In addition, the image purveyed by the NII's poverty index is essentially static. It does not trace the history of the poor; instead, it relays a "snap shot" of poverty at any one point in time. The question therefore arises as to whether the annual poverty index refers to a constant population or whether, perhaps, it also captures individuals who are momentarily in a state of financial distress. This means that the latter's inclusion among the poor represents a sporadic episode in their lives, a phenomenon policy makers consider to be far less troubling on the macroeconomic level. The NII has never dealt with this issue; in effect, no long-term data about poverty-stricken individuals is available given that two-thirds of the poor remain outside the labour market. With respect to the working poor, the Director of State Income has found that the poverty cycle is quite volatile, and that the level of hard core poverty is considerably lower than that reported on the basis of annual income surveys. Among the Jewish population, 25% of those listed as poor in 1983 remained poor in 1995. Moreover, more than 70% of the hard core poor belong to the non-Jewish sector, which represents only about 20% of Israel's total population.

Finally, it is important to note that the index is a comparative instrument. That is, some level of the income received by 50% of the population automatically falls below a specified criterion, a statistical effect that makes individuals in the highest and mid-income groups (i.e., those belonging to the top five income deciles) appear to be relatively richer. This means that even if the purchasing power of individuals in the bottom five deciles remains the same, the poverty rate automatically rises.

 

Poverty among the Non-Jewish Sector of Israel's Population

All the alternative approaches to the measurement of poverty have identified one group as consistently suffering from poverty despite its progress, expressed in higher levels of education, reductions in family size, and increase in the rate of participation in the local labour market. This group belongs to Israel's non-Jewish or Arab sector of the population.

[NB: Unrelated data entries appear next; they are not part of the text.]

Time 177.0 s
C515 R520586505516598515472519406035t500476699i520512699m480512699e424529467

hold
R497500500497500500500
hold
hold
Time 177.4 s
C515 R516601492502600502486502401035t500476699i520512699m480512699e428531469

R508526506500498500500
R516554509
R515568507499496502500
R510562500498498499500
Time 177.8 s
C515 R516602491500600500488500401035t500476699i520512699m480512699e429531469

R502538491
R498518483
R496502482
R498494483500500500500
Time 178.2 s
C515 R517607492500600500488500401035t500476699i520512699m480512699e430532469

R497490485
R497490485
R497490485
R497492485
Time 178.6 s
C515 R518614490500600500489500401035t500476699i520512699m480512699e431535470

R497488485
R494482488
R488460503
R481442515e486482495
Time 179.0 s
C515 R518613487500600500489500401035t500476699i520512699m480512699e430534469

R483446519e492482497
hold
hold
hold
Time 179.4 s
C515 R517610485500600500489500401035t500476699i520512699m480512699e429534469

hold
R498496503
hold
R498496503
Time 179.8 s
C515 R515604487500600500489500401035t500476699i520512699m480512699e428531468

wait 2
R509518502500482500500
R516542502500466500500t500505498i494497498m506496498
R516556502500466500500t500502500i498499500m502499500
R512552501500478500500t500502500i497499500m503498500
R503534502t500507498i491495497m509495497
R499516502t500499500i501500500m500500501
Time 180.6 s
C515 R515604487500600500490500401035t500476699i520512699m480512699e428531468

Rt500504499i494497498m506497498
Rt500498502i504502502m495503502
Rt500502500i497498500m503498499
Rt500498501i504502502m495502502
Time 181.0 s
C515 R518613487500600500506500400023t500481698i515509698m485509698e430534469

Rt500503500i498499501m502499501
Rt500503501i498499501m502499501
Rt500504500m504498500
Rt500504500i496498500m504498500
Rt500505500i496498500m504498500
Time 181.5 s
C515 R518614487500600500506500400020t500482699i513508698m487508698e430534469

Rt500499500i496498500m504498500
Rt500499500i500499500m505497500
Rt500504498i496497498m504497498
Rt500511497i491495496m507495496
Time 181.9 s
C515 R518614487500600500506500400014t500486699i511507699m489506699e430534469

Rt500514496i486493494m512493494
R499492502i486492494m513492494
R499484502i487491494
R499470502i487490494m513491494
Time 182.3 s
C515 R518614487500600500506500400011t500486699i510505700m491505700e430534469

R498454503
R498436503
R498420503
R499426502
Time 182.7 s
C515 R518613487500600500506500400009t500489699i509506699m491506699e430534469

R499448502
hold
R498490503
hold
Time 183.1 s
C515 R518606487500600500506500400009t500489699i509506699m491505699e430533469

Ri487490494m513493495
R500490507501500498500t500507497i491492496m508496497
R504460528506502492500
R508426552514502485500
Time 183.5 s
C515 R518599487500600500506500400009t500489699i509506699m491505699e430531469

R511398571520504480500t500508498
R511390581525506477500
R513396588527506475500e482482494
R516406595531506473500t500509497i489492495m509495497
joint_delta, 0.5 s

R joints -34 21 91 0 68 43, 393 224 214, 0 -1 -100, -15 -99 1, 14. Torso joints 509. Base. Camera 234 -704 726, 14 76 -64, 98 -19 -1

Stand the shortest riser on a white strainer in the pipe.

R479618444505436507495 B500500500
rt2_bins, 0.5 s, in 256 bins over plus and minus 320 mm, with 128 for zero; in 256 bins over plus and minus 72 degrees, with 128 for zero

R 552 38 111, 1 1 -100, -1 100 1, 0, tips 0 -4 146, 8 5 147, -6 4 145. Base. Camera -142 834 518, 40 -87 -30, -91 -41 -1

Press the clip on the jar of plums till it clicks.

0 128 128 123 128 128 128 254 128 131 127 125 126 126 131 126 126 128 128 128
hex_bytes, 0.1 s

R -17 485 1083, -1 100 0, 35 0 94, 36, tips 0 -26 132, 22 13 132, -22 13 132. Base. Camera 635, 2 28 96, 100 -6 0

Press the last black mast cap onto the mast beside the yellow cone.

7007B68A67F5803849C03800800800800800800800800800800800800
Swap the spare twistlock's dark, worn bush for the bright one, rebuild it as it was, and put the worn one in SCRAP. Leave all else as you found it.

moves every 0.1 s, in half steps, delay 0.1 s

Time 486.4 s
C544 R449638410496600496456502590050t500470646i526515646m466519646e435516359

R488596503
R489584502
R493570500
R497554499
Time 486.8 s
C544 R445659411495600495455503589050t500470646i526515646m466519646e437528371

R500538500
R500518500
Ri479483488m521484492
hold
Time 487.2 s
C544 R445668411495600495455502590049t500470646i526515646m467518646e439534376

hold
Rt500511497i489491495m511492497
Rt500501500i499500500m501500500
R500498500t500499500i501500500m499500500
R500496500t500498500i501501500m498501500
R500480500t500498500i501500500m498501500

According to the latest report issued by the NII, whereas the rate of poverty among families in the general population is 18%, the rate among non-Jewish families is 42%. Although the proportion of non-Jewish children among all poor children is on the decline, non-Jewish children continue to represent the largest single group (about 40%) in this population. Contrary to other poor sectors, non-Jews participate in the labour market at relatively high levels: 64.2% (males) in 1999. Furthermore, in comparison to the 25% of the Jews who remained poor between 1983 and 1995, 41% of the non-Jews remained poor during the same period. According to a study conducted by Israel's Ministry of Finance (cited previously), the probability of a Jew remaining chronically poor is 2% while the probability of a non-Jew remaining chronically poor is 19%. Again, contrary to other sectors, the economic effect of education on poverty among non-Jews is marginal: Among 600 poor children aged 16-18 in 1983, 70% of those who remained poor at age 28-30 in 1995 were non-Jews.

 

Direct Transfer Payments and the Rise in Poverty

Every index currently used to measure poverty indicates a steady trend of increase in poverty and income disparities. A review of Israel's benefits programs indicates that direct transfer payments have burgeoned over the years. Total expenditure for guaranteed income has almost doubled in the last decade although population has grown by only 31%. In the early 1990s, average state expenditure per capita equalled NIS 3,528; by 1999, it had reached NIS 5,157, an increase of 44%. During the same period, GDP per capita increased by 13%, and private consumption per capita increased by 30%.

Considerable additional evidence has been gathered indicating that an increase in direct transfer payments contributes to the growth in income gaps. Since guaranteed income legislation was passed in 1980, the number of individuals receiving this benefit has grown by 1,200%; at the same time, population grew by 55%. We should note that most of the increase has resulted from the rise in the number of individuals "unclassifiable" with respect to other eligibility categories. The number receiving guaranteed income benefits in 2000 reached 125,000. Of these, 52% were aged 31-50. During this period, income inequality also increased significantly (according to the NII, the Gini Index grew from 0.32 in 1980 to 0.36 in 1999). This implies that despite the widespread use of this instrument, income gaps have continued to grow.

Regarding income per se, Israel's minimum wage in 2000 equalled NIS 2,798 per month. Application of the income model employed by the Director for State Income (1997) indicates that about 32% of those assessed (i.e., individuals having some source of taxable income) earned below the minimum wage. The guaranteed income benefit for a family with two children equalled NIS 3,142 in the period surveyed. Furthermore, those eguaranteed income benefits are also eligfor other benefits, including a 90% reduction in kindergarten costs, rent assistance valued at NIS 1,170, a 70% reduction in city property taxes (also paid by renters), reduced public transportation fares, exemption from television ownership fees, and exemptions from doctors' fees. The basket (including the guaranteed income benefit) is valued at more than NIS 5,000 annually. In effect, these benefits provide a negative incentive to a considerable proportion of potential labour market participants. Stated differently, the combination of low wages and a policy of high transfer payments, some of which are obviously indispensable, induces a situation where many do not find it in their interest to work.

 

Summary

The NII's poverty index is problematic with respect to the way in which it measures poverty in Israel, but not in its description of the general trend, whether in terms of the growth in income gaps or the rate of comparative poverty. Nonetheless, modification of the direct transfer payments system does not appear appropriate as a means to resolve the intensifying dilemmas. While direct transfer payments may only marginally improve the quality of life, attention would be better directed to the labour market, in which poor participants receive few social benefits and Arab members are often excluded. That is, a more appropriate solution involves increasing the number of high value-added jobs and access to vocational training.